The high-temperature (up to +140˚C) operation of these devices makes them highly suitable for automotive applications such as engine close cooling fans, throttle controls, turbo chargers, water pump, oil pump, and lighting.
Figure 4: Infineon XC8xx 8-bit microcontroller in a fuel-pump application.
Figure 4 shows such a microcontroller in a fuel-pump application. This circuit also uses the BTN89xx
, part of the Novalithic high-current PN half-bridge family, and the TLEA46xx low-dropout fixed-voltage regulator. This circuit can be tailored to performance and budget needs by using different products in the XC8xx family. The benefits of the circuit include fuel savings of more than 1%, for example, from 160 g to 158.4 g CO2
/km. Hydrocarbon emissions are also reduced and the lifetime is increased. The company has also reported fuel efficiency increases of around 0.34 mpg.

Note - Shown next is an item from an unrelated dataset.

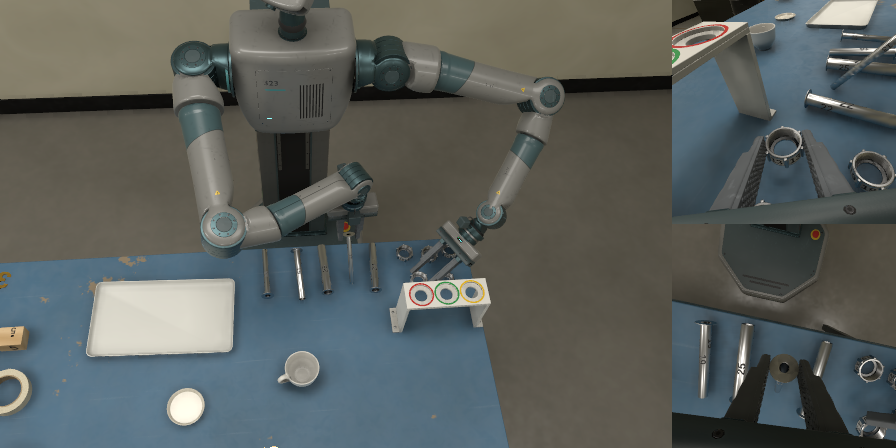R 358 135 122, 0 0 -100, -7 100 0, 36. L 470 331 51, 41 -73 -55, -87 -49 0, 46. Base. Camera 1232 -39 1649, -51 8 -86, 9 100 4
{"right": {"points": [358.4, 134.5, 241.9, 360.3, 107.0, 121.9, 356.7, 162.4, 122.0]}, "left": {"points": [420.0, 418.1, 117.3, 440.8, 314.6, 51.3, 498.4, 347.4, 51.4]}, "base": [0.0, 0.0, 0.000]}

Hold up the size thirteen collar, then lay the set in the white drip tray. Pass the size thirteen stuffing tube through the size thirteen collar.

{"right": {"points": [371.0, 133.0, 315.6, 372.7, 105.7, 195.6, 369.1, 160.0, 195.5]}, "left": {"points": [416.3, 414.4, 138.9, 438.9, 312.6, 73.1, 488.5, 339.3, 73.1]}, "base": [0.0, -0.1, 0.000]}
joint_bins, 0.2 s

The market for microcontrollers in automotive applications is growing rapidly. Each generation of vehicle relies more on electronics and the accompanying software. For example, the original Apollo guidance computer had just 2000 lines of code compared with ten million lines of code in an average car, and this is expected to increase by another order of magnitude over the next decade. As well as reducing fuel consumption, these microcontrollers are making cars more comfortable, increasing their safety, and helping entertain and inform the driver and passengers. The above applications are just a small sample of the way microcontrollers are providing local intelligence and control in modern vehicles.